Tchernobyl, 25 ans après : l’OMS/Europe renouvelle son soutien aux personnes touchées par la catastrophe et s’inspire des enseignements tirés

WHO/Konstantin Voznjuk

Une conférence scientifique internationale marquera le 25e anniversaire de la catastrophe de Tchernobyl qui a touché de vastes régions de l’Ukraine, du Bélarus et de la Fédération de Russie, et provoqué émoi et inquiétude aux niveaux national et international. La conférence (25 ans après l’accident de Tchernobyl : sécurité pour l’avenir) se tient à Kyev (Ukraine), du 20 au 22 avril 2011.

Zsuzsanna Jakab, directrice régionale de l’OMS pour l’Europe, se joindra à un grand nombre d’autres dirigeants et responsables du monde entier pour commémorer Tchernobyl, considéré comme le plus grave accident nucléaire civil de l’histoire de l’humanité, et pour examiner la reconstruction et le développement des communautés touchées par cette catastrophe.

Un sommet sur l’utilisation sûre et novatrice de l’énergie nucléaire a été organisé à Kyev (Ukraine) aujourd’hui. Des représentants et des scientifiques de haut niveau ont examiné à cette occasion les enseignements tirés de la catastrophe.

L’OMS a évalué les effets sanitaires de l’accident et les conclusions sont résumées dans deux rapports. Le premier a été publié par l’OMS en 2006 dans le cadre du Forum des Nations Unies sur Tchernobyl, et le second en 2011 par le Comité scientifique des Nations Unies pour l’étude des effets des rayonnements ionisants (UNSCEAR). Le rapport de l’UNSCEAR examine les dernières informations disponibles.

L’OMS est conseillère externe pour le projet ARCH (Agenda for Research on Chernobyl Health), coordonné par le Centre international de recherche sur le cancer, et a activement contribué au Réseau international d’étude et d’information sur Tchernobyl (ICRIN). S’appuyant sur les conclusions du Forum des Nations Unies sur Tchernobyl, le réseau ICRIN a diffusé des informations scientifiques dans un langage non spécialisé, tandis que plusieurs projets et activités visent à soutenir les communautés touchées par la catastrophe.
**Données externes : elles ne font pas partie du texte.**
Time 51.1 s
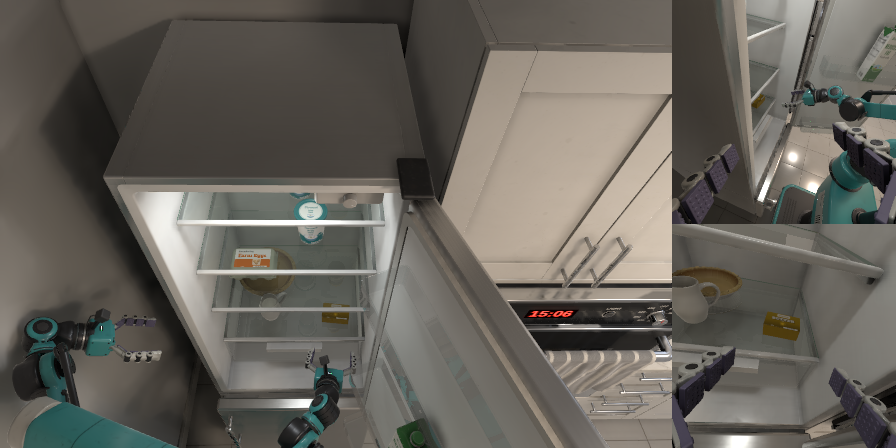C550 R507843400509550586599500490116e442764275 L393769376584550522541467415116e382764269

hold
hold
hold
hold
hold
Malheureusement, Tchernobyl n’est pas la seule crise nucléaire civile. Le séisme et le tsunami survenus le 11 mars au Japon, et l’accident nucléaire ainsi provoqué à la centrale de Fukushima, a de nouveau mis en exergue l’importance primordiale de la sûreté nucléaire. Inévitablement, cette crise a aussi déclenché un nouveau débat politique sur l’énergie dans de nombreux pays.

L’OMS continuera à soutenir ses États membres en fournissant des preuves scientifiques et des évaluations de l’impact sanitaire, et en facilitant la surveillance et l’échange de connaissances et de données d’expériences afin de protéger et de promouvoir la santé des populations.